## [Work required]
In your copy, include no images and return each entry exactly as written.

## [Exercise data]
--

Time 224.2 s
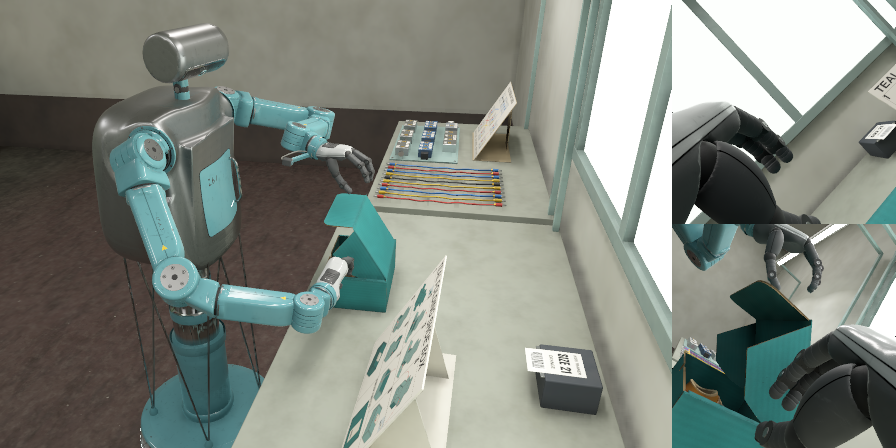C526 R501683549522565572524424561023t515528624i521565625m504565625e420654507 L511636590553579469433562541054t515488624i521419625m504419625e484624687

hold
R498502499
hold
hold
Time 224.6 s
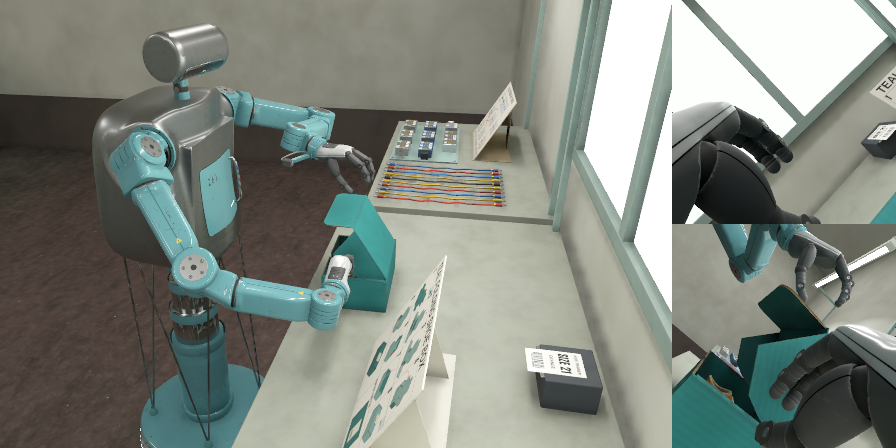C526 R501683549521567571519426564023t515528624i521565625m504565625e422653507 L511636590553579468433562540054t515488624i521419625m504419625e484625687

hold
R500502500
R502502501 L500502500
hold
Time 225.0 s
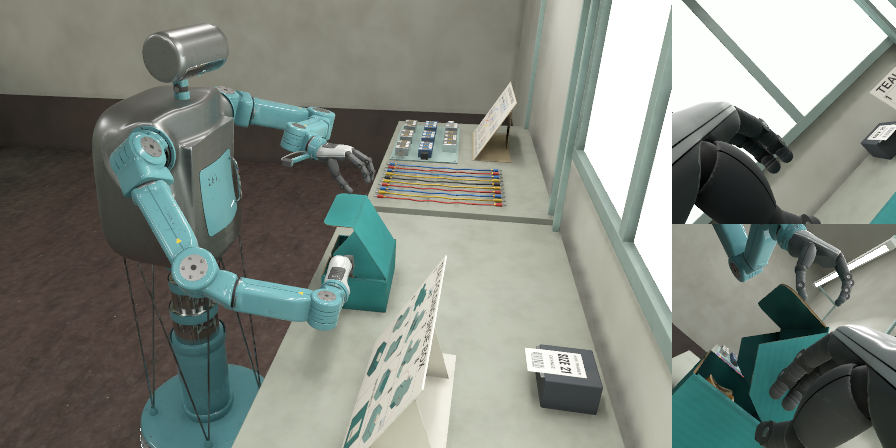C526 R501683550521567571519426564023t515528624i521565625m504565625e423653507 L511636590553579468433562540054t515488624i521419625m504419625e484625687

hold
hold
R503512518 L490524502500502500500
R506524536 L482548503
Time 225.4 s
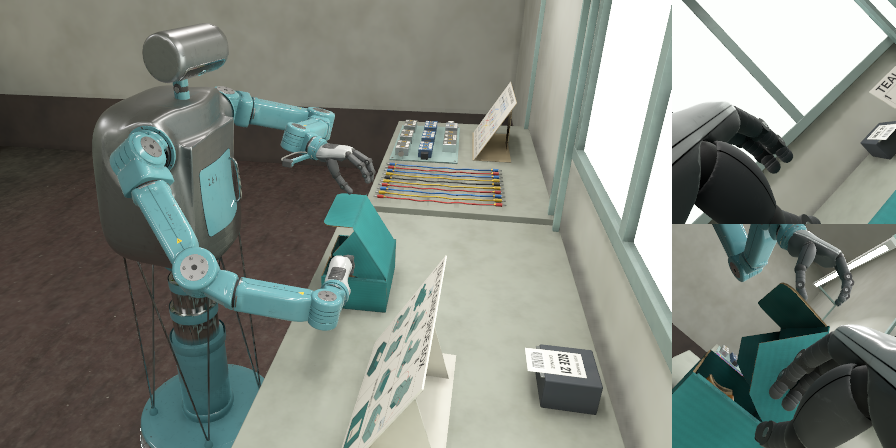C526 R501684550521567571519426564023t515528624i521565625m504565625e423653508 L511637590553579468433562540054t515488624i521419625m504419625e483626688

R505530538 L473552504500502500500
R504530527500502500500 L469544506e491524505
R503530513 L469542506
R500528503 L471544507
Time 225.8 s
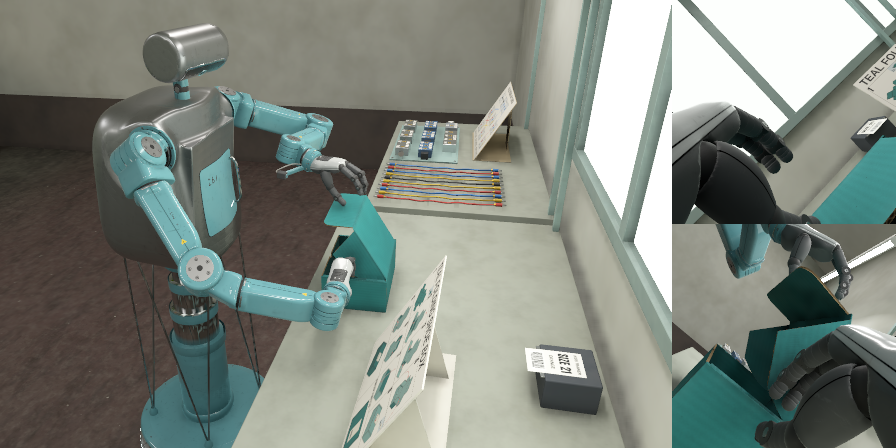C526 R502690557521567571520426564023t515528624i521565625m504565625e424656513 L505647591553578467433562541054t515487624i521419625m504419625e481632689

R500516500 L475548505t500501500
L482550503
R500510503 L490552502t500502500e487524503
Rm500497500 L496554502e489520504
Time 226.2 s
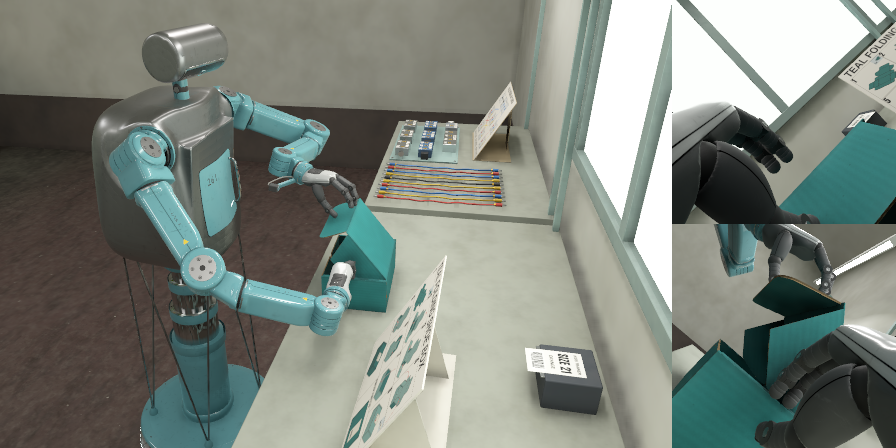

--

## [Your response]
Time 224.2 s
C526 R501683549522565572524424561023t515528624i521565625m504565625e420654507 L511636590553579469433562541054t515488624i521419625m504419625e484624687

hold
R498502499
hold
hold
Time 224.6 s
C526 R501683549521567571519426564023t515528624i521565625m504565625e422653507 L511636590553579468433562540054t515488624i521419625m504419625e484625687

hold
R500502500
R502502501 L500502500
hold
Time 225.0 s
C526 R501683550521567571519426564023t515528624i521565625m504565625e423653507 L511636590553579468433562540054t515488624i521419625m504419625e484625687

hold
hold
R503512518 L490524502500502500500
R506524536 L482548503
Time 225.4 s
C526 R501684550521567571519426564023t515528624i521565625m504565625e423653508 L511637590553579468433562540054t515488624i521419625m504419625e483626688

R505530538 L473552504500502500500
R504530527500502500500 L469544506e491524505
R503530513 L469542506
R500528503 L471544507
Time 225.8 s
C526 R502690557521567571520426564023t515528624i521565625m504565625e424656513 L505647591553578467433562541054t515487624i521419625m504419625e481632689

R500516500 L475548505t500501500
L482550503
R500510503 L490552502t500502500e487524503
Rm500497500 L496554502e489520504
Time 226.2 s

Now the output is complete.